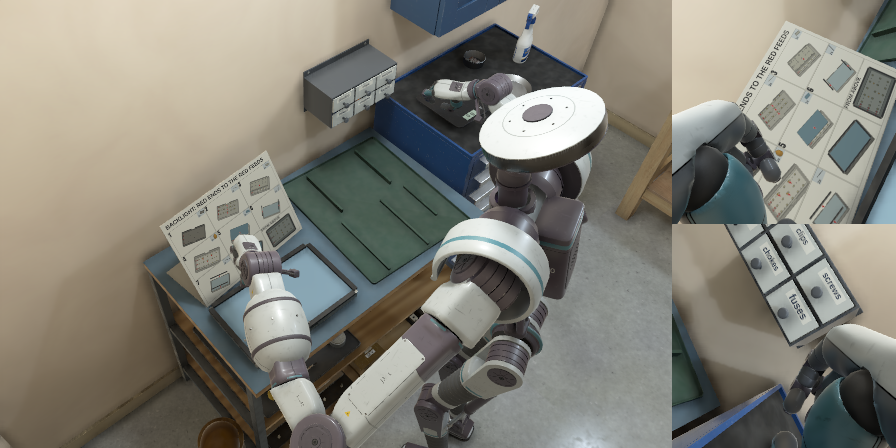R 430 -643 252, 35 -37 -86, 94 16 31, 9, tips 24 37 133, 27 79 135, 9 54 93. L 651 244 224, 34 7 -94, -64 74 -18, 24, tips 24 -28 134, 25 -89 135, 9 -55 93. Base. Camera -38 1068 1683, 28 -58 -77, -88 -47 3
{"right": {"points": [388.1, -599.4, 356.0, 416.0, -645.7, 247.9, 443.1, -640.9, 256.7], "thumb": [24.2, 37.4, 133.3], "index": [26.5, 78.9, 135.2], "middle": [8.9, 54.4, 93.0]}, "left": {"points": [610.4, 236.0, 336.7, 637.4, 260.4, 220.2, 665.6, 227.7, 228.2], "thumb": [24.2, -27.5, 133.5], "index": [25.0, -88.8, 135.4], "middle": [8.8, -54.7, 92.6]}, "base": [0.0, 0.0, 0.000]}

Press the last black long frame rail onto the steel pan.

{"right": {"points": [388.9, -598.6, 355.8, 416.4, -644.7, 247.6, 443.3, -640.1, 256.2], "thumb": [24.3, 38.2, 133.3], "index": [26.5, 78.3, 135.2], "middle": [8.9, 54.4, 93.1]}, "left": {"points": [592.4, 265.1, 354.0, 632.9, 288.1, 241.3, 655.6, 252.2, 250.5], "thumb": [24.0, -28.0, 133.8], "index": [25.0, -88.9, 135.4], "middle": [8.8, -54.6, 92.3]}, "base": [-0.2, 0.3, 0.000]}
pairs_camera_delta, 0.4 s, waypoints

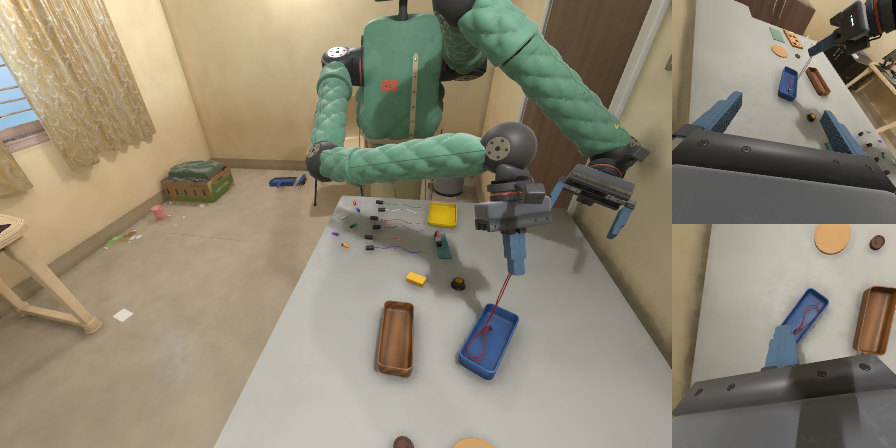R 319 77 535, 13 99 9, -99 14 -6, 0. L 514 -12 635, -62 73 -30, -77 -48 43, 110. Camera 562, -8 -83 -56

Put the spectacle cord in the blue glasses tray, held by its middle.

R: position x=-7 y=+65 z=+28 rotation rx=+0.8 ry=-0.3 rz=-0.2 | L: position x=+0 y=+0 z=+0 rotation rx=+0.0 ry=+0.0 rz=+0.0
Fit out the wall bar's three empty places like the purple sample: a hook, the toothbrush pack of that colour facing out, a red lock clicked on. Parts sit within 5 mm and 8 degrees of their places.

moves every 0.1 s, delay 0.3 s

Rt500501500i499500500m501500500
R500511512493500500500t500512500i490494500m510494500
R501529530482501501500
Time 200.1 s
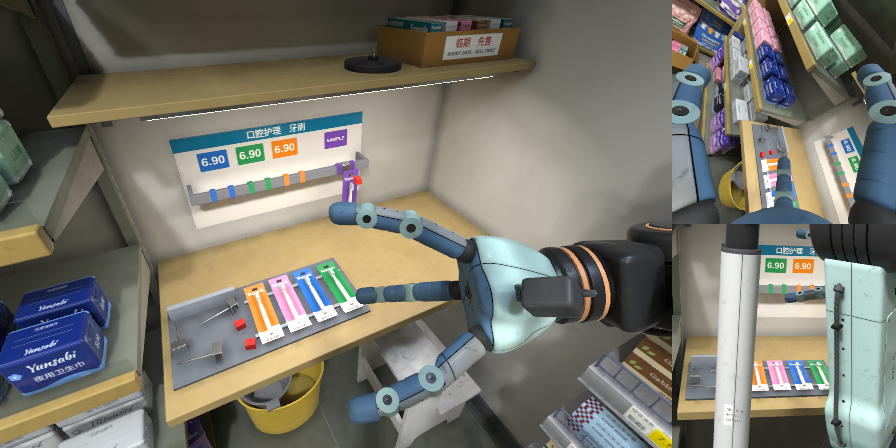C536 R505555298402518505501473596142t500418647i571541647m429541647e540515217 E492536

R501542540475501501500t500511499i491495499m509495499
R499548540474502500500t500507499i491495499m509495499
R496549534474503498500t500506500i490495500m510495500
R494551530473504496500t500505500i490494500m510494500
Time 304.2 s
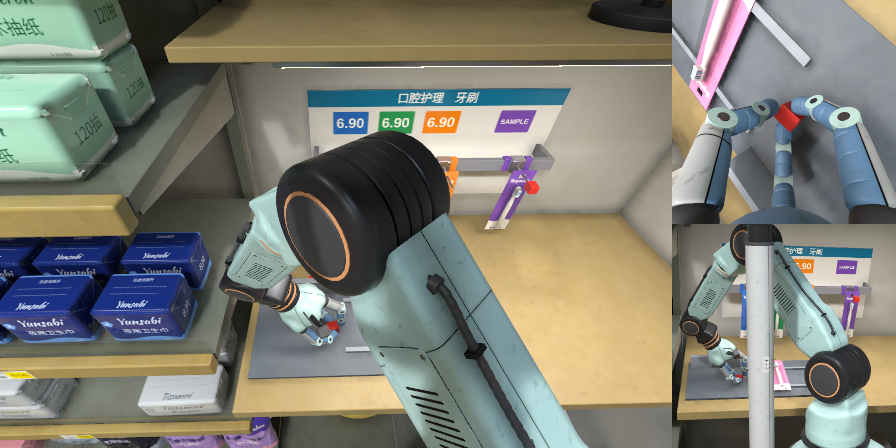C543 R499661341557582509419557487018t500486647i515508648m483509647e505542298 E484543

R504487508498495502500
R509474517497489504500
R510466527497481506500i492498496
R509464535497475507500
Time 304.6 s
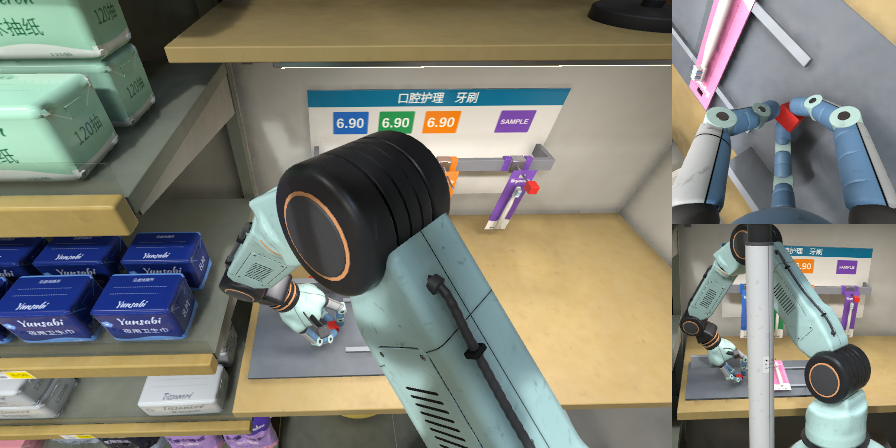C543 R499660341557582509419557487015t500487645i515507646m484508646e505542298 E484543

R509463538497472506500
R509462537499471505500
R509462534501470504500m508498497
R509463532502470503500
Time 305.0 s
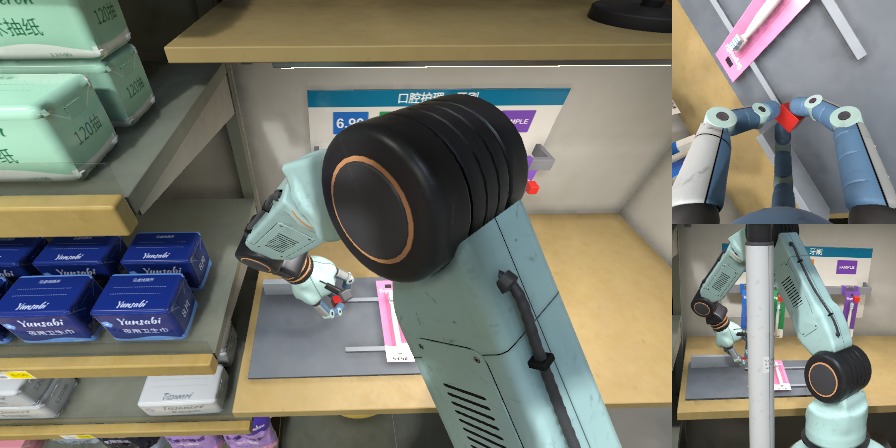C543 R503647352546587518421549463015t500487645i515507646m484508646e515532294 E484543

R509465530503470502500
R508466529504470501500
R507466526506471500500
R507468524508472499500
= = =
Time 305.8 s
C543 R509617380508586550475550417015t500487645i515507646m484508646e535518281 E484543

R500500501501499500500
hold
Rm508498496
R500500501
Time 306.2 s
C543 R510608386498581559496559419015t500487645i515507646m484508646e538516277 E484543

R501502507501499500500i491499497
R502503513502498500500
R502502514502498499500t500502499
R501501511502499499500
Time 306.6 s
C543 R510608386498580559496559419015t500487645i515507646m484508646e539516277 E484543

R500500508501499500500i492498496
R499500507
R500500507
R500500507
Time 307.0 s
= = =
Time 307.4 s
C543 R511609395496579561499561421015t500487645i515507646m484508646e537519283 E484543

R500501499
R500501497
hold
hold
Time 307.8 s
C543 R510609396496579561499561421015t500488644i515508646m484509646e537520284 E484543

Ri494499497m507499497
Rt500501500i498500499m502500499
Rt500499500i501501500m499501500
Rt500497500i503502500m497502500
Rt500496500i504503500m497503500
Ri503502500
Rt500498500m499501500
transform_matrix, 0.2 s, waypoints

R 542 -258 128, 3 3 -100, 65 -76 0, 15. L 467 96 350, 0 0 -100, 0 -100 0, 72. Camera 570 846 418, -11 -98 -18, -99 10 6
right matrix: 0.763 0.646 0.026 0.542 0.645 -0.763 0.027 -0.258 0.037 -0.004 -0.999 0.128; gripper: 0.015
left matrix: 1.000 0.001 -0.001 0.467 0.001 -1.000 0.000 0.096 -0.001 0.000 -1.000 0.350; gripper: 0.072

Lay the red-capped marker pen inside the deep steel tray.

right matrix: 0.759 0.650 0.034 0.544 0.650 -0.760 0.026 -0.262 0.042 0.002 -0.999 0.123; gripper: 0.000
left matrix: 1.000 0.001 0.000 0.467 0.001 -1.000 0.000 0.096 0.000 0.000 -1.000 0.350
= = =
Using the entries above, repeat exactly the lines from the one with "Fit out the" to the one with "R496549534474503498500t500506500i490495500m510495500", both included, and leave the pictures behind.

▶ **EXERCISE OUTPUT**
Fit out the wall bar's three empty places like the purple sample: a hook, the toothbrush pack of that colour facing out, a red lock clicked on. Parts sit within 5 mm and 8 degrees of their places.

moves every 0.1 s, delay 0.3 s

Rt500501500i499500500m501500500
R500511512493500500500t500512500i490494500m510494500
R501529530482501501500
Time 200.1 s
C536 R505555298402518505501473596142t500418647i571541647m429541647e540515217 E492536

R501542540475501501500t500511499i491495499m509495499
R499548540474502500500t500507499i491495499m509495499
R496549534474503498500t500506500i490495500m510495500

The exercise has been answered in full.